The patient wristband clearly identifies the patient using the demographic information on PAS. The information from PAS is obtained from the patient. In previous research done about blood transfusion it was identified that there were two weak areas, one being at the point of sample collection and again at the point of transfusion.

The Mayday system sees a unique identifier taken at the point of bleeding. This is then captured by the Pathology Laboratory Information Management System and the identifier is placed on the blood bag in the form of a 2D barcode.

"Before transfusion a comparison check will be made by reading the chip in the patient's wristband and the 2D barcode on the compatibility label," says Sohal. The system aims to ensure the right patient gets the right blood.

RFID's potential

With RFID providers like Oracle and Intel estimating the market for RFID in the European healthcare sector is worth $420m, it is likely the study is being closely watched.

The adoption of RFID by an organisation as large as the NHS could be a massive leap for the electronics industry, helping to spur on research and demonstrate the business case for such technology.

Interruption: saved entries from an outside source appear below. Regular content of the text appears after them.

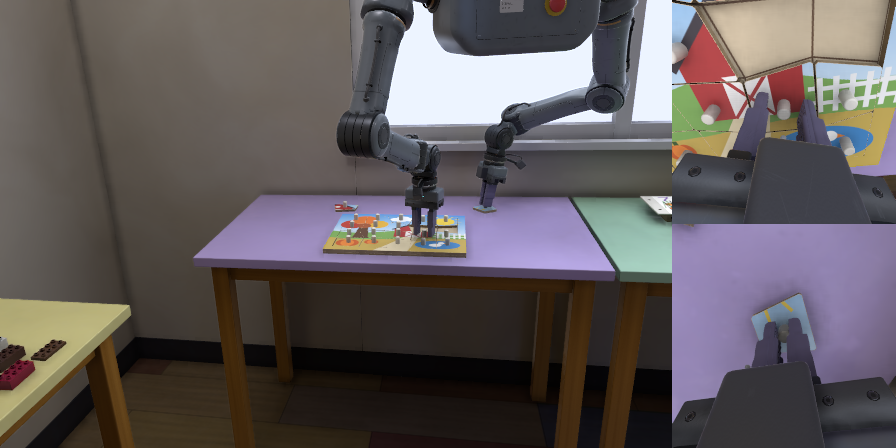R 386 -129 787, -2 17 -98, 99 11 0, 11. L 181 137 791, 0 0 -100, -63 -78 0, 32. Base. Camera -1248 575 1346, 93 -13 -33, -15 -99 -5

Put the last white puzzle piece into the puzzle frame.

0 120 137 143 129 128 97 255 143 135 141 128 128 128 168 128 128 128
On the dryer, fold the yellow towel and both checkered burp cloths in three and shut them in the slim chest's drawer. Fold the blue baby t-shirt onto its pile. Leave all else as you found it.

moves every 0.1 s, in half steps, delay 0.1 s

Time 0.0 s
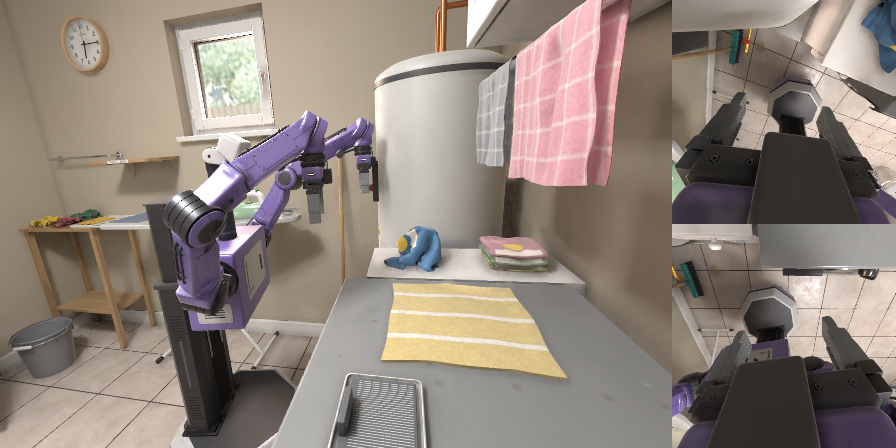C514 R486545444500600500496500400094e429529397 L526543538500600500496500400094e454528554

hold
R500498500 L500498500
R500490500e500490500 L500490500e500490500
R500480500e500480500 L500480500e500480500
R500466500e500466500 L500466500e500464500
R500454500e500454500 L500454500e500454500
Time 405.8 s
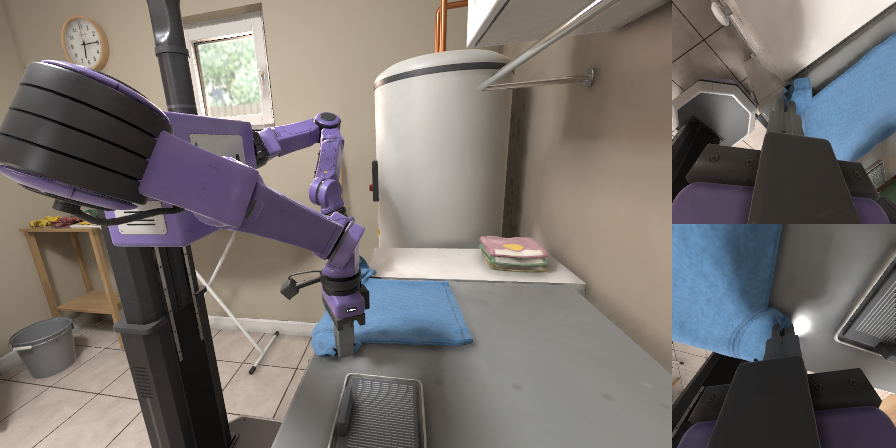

There have been a number of blood tracking pilots carried out throughout Europe in the past few years.

"It is hoped the hospital will see a reduction in the number of samples rejected, a reduction in patient safety incidents and improved traceability of blood and blood products."

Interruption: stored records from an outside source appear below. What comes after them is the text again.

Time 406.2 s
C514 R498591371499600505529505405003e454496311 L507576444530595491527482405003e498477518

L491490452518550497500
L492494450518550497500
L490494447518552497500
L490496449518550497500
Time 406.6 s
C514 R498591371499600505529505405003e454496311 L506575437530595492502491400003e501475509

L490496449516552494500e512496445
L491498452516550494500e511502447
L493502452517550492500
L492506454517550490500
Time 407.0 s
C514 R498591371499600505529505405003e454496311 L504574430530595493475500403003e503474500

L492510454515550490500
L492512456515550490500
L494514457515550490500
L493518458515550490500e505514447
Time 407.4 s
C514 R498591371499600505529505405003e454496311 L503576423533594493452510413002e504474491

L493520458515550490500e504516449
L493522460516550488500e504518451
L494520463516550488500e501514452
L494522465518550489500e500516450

The Amsterdam study estimated in blood tracking alone the technology could save an average-sized hospital $550,000 annually through more efficient use of bloodstocks. However, the study also found some problems with active RFID interference but concluded that under real-use conditions, with careful placement of antennas and the correct power setting there was no patient risk.

Another pilot at San Raffaele in Milan tracked for autologous transfusions, or blood taken from the patient which is then returned during transfusion at a later stage. Staff members said it greatly reduced their fears of giving the wrong blood. It concluded RFID provided a robust solution for erroneous autologous blood transfusions and predicted RFID would be investigated further by hospitals and governments for blood tracking.

The Mayday test

Sohal says the pilot at Mayday is currently in phase two with the basic blood tracking system installed, but further development is required to incorporate the unique RFID identifier.

The latest lesson learnt is in trying to develop child wrist bands which will take the RFID tags. "The child wristband is much smaller and made of softer material. We are able to write to and read the chip," says Sohal.

"We are currently experiencing problems with reading the linear and 2D barcode on the wristband. It is sufficient to say work is underway to produce a paediatric wristband."

The pilot still has some way to go before any preliminary results are available but it is expected results will be available by August 2009. It is hoped the hospital will see a reduction in the number of samples rejected, a reduction in patient safety incidents, improved traceability of blood and blood products and better management of blood and blood products.